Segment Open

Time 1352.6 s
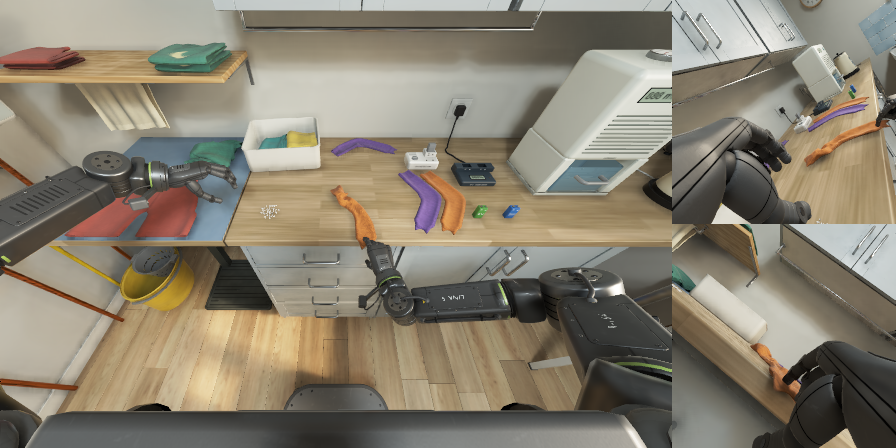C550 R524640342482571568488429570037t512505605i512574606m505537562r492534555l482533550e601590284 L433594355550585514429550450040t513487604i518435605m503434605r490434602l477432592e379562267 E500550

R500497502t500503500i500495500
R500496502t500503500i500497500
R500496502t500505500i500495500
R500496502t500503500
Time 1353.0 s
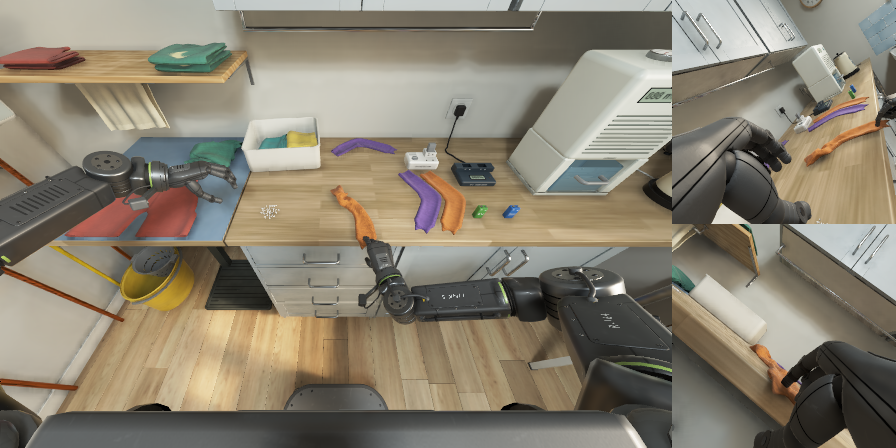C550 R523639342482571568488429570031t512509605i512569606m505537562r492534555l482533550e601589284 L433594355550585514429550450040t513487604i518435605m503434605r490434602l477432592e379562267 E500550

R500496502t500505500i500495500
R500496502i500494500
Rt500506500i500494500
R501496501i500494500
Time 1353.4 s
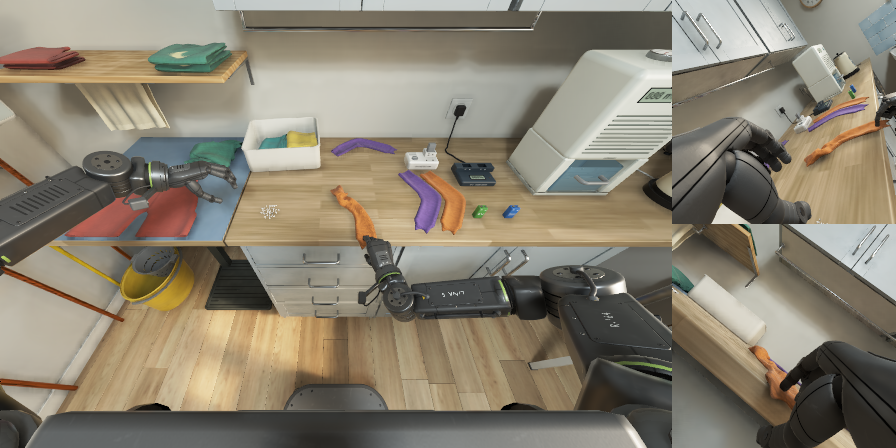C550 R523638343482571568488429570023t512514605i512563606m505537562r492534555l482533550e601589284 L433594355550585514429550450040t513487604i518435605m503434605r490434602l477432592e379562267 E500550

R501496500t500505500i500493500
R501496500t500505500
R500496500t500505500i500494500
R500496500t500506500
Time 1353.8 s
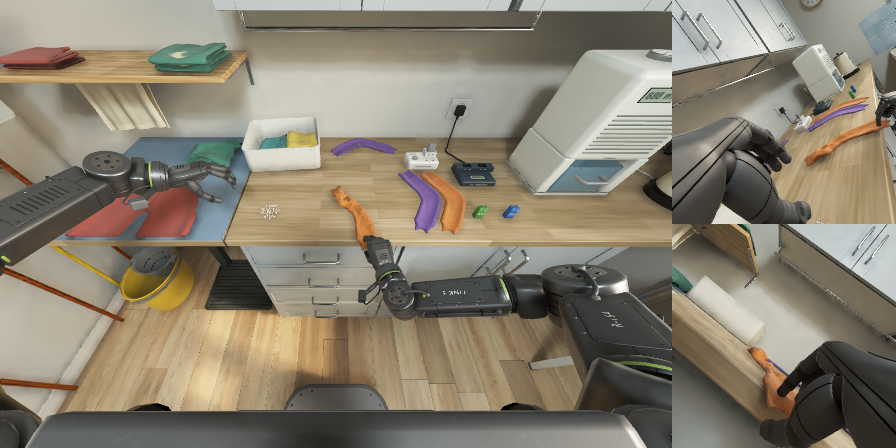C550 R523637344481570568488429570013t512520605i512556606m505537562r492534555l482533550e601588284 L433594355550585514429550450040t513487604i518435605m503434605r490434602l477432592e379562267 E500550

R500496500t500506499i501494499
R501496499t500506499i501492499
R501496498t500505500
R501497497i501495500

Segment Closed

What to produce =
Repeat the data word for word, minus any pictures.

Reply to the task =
Time 1352.6 s
C550 R524640342482571568488429570037t512505605i512574606m505537562r492534555l482533550e601590284 L433594355550585514429550450040t513487604i518435605m503434605r490434602l477432592e379562267 E500550

R500497502t500503500i500495500
R500496502t500503500i500497500
R500496502t500505500i500495500
R500496502t500503500
Time 1353.0 s
C550 R523639342482571568488429570031t512509605i512569606m505537562r492534555l482533550e601589284 L433594355550585514429550450040t513487604i518435605m503434605r490434602l477432592e379562267 E500550

R500496502t500505500i500495500
R500496502i500494500
Rt500506500i500494500
R501496501i500494500
Time 1353.4 s
C550 R523638343482571568488429570023t512514605i512563606m505537562r492534555l482533550e601589284 L433594355550585514429550450040t513487604i518435605m503434605r490434602l477432592e379562267 E500550

R501496500t500505500i500493500
R501496500t500505500
R500496500t500505500i500494500
R500496500t500506500
Time 1353.8 s
C550 R523637344481570568488429570013t512520605i512556606m505537562r492534555l482533550e601588284 L433594355550585514429550450040t513487604i518435605m503434605r490434602l477432592e379562267 E500550

R500496500t500506499i501494499
R501496499t500506499i501492499
R501496498t500505500
R501497497i501495500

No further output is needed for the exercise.